Le 28 août
2016, François Fillon candidat à la primaire des Républicains a suggéré que la
colonisation française en Amérique, en Afrique et en Asie revenait à un « partage
de culture ». Évidemment, il s’agissait de se dédouaner de toute
responsabilité et de n’afficher aucune culpabilité. Encore une fois le discours
contre la repentance. Vu, entendu, lu et relu. Ressorti à
l’occasion de la victoire surprise de Fillon au premier tour de la primaire, ce
discours a connu son flot de dénonciations légitimes. La liste pourrait être
(très) longue mais Fillon ne s’embarrasse pas de la question de l’esclavage, de
la conquête militaire des colonies, du travail forcé, de la conscription, des
guerres de décolonisation… Quiconque ouvrirait un livre d’histoire ou se rendrait
dans une ancienne colonie française verrait bien les effets actuels de ce
« partage ». Il est certain que les descendants des colonisés mais aussi
les Guyanais, Martiniquais, Guadeloupéens, Canaques et toute la diaspora issue
de l’ancien empire colonial en France apprécieront.
On pourrait
montrer que la colonisation n’était vraiment pas un partage de culture avec une
simple analyse des
chiffres de scolarisation dans les colonies. On pourrait aussi constater
que l’image véhiculée par Fillon reprend un discours particulièrement développé
après la 2e guerre mondiale par les Européens afin de justifier leurs
investissements massifs dans l’empire colonial. La mémoire de cette période
coloniale tardive a ainsi tendance à occulter tout le reste de la période
coloniale. Seulement la
question n’est pas là. Fillon n’est pas étudiant en fac d’histoire et n’a pas
de partiel à rédiger sur les conséquences humaines, environnementales,
économiques, sociales et culturelles de la période coloniale française. Fillon est
un politicien qui tire sur la corde du nationalisme français la plus éculée.

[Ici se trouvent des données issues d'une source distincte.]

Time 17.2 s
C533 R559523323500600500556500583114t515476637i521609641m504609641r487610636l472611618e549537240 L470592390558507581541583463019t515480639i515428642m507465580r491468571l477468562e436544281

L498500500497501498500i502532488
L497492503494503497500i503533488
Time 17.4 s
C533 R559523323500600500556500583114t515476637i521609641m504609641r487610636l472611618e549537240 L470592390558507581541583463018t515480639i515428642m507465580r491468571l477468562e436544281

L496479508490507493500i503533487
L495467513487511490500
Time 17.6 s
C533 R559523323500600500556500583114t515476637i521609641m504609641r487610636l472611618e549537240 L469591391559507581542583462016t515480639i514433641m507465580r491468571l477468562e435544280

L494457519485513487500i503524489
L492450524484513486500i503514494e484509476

Cette vision aussi vague qu’erronée du colonialisme français est un simple
instrument visant à s’attirer les votes d’un électorat désireux de ne pas
ternir l’image d’une certaine France.
Tout
argument basé sur des faits historiques ne peut pas convaincre quand un certain
sentiment national français, lui, rapporte des voix. Certains candidats de la
droite conservatrice voire extrême retireront même un certain plaisir à voir
des associations, des historiens, des journalistes et des politiciens souligner
l'incohérence de ce type de discours. Après tout, ceux qui votent aujourd'hui
ne vivent plus dans cet empire colonial. En bref, tout contradicteur perd son
temps et toute polémique bénéficie même à celui qui la déclenche.
C’est
pourquoi, la campagne présidentielle qui s’annonce va sans doute aucun
connaître d’autres élans nationalistes comme celui de Fillon. La France d’Astérix
a grand besoin de ce genre de débats faussement historiques et réellement
politiques. La verve nationaliste a largement plus de poids qu’une discussion
historique posée tant ce nationalisme sert à occuper le champ politique dans
l’espace mais aussi le temps. L’ancien ministre de l’éducation qu’est Fillon le
sait sûrement et il compte dessus.
Et pour
cause. Les politiciens ne sont pas les seuls à verser dans ce grand récit/roman
national. Les historiens ont eux aussi leur part de responsabilité. Que ce soit
Fernand Braudel avec L'identité de la France ou Pierre Nora et ses Lieux
de Mémoire, le cadre mental d'un citoyen français s'inscrit, pour certains
auteurs, forcément dans un territoire français bien défini. D'autres historiens
ont pourtant travaillé à examiner cette histoire postcoloniale
et les 30 dernières années ont connu un renouveau sur les conséquences de la
colonisation que ce soit dans les anciennes colonies ou en métropole. Ces
derniers auteurs peinent pourtant à être entendus.
Dans cette France
rêvée, tout revient à ce nationalisme banal théorisé par l'historien Michael Billig. Ce n'est plus
le nationalisme sanguinaire ou dévoyé de la première moitié du XXe siècle et de
Vichy en particulier. Il s'agit plutôt d'un nationalisme de tous les jours où toute
occasion est bonne pour afficher des drapeaux, chanter la Marseillaise ou
enchainer les cérémonies de commémoration. Le « partage des cultures »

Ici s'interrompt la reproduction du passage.